2026 National Gun Buyback Program
- Date: 19 December 2025 (announced)
- Location: Australia;
- Type: Gun buyback program
- Motive: Response to the 2025 Bondi Beach shooting
- Target: Surplus, newly banned and illegal firearms
- Organised by: Federal government in partnership with state and territory governments

= 2026 Australia gun buyback program =

Proposed public safety initiative in Australia

On 19 December 2025, Australian prime minister Anthony Albanese announced a proposed national gun buyback program following a terrorist attack at Bondi Beach in Sydney, New South Wales on 14 December 2025.

== Background ==
In 1996, following the Port Arthur massacre, a buyback program was put in place. The program saw the collection of more than 650,000 newly prohibited firearms. During the two years when the program was carried out, 1996 and 1997, the percentage of homicide rates dropped the most in any two-year timeframe in Australia between 1915 and 2004, although the rates increased slightly in 1997, and peaked in 1999 but have declined since 2007.

On 14 December 2025, a mass shooting occurred at Bondi Beach during a Hanukkah celebration with two gunmen allegedly killing fifteen people and injuring forty. The fifteen victims were aged between 10 and 87. One of the gunmen had a firearms licence and was the registered owner of six firearms.

== New state and territory firearms laws ==
On 15 December 2025, at a National Cabinet meeting, all the state and territory governments agreed to strengthen firearms laws in the wake of the mass shooting. The federal government proposes that state and territory governments agree to ambitious new firearm law reforms no later than March 2026, and that reforms are legislated no later than 1 July 2026.

== Buyback funding ==
The federal government will introduce legislation to support funding the buyback. The cost of the buyback, which is expected to collect hundreds of thousands of firearms, will be split between the federal government and with the state and territory governments. On 20 January, the federal parliament passed laws to establish the funding scheme for the buyback.

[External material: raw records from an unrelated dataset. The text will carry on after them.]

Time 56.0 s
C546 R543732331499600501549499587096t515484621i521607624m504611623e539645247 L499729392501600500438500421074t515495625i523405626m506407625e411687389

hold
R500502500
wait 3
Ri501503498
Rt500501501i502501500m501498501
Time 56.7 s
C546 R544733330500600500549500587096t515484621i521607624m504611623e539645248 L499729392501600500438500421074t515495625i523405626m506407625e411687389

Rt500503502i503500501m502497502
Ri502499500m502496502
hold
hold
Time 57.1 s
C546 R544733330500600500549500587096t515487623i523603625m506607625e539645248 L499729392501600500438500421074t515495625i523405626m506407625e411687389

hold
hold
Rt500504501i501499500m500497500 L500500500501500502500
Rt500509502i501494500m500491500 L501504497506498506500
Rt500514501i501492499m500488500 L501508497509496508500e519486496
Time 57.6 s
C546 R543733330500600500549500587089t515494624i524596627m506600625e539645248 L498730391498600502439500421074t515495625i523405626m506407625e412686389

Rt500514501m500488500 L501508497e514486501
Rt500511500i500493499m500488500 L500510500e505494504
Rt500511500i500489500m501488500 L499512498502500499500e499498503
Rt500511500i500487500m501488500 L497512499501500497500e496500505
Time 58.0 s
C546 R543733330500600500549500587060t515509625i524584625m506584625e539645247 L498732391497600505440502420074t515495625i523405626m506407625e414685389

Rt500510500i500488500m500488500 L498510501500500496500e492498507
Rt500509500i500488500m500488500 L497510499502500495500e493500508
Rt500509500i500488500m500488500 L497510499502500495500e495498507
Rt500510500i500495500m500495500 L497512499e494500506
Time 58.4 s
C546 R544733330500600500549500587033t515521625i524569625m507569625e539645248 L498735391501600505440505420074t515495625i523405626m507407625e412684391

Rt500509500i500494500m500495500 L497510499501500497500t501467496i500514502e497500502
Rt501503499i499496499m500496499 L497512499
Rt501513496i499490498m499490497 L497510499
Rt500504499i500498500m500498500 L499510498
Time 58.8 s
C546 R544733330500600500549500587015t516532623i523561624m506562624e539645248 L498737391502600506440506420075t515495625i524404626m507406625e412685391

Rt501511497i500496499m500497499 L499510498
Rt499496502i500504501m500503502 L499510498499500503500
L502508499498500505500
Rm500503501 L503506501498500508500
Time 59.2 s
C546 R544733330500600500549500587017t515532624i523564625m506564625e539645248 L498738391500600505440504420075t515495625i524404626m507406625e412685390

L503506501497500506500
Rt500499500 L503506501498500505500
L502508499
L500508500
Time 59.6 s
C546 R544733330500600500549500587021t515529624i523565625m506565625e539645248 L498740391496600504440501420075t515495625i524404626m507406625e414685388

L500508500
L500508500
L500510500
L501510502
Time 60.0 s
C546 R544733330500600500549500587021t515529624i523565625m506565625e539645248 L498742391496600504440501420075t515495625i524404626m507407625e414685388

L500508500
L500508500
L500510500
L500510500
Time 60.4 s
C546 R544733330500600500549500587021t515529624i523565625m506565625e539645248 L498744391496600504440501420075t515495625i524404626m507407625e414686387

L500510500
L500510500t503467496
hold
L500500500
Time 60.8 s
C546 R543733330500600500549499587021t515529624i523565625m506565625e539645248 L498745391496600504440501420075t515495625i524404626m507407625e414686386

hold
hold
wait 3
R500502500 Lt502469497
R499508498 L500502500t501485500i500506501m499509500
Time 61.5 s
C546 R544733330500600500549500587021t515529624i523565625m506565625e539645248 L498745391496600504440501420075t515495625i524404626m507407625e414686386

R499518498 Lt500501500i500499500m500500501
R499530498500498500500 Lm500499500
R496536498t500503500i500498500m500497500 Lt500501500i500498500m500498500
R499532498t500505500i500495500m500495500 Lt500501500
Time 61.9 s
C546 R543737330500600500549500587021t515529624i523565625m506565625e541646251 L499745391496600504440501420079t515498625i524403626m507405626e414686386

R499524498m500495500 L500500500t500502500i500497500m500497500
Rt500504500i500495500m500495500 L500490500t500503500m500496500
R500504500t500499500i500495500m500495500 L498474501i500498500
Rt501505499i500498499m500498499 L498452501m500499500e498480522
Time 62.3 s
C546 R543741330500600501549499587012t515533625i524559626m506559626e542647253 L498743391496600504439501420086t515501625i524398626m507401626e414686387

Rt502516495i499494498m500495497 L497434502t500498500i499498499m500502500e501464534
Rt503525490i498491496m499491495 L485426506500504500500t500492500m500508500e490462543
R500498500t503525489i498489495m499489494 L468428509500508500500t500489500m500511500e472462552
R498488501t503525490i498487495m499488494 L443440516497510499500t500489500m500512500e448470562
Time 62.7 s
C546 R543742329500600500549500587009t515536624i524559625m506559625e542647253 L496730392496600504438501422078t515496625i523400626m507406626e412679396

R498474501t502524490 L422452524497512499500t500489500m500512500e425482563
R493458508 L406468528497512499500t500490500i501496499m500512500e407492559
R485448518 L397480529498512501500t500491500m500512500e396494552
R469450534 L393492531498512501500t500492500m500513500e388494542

== Collection of prohibited firearms ==
The federal government proposes that states and territories be responsible for the collection, processing and payment to individuals for surrendered firearms. The Australian Federal Police will be responsible for the destruction of surrendered firearms.

=== Implementation ===
New South Wales Premier Chris Minns has announced plans to begin the buyback program there on 2 November 2026, with individuals being eligible for up to $1,000 AUD per firearm surrendered. The state also prohibits any individual from owning more than 4 firearms in the wake of the aforementioned Bondi Beach shooting.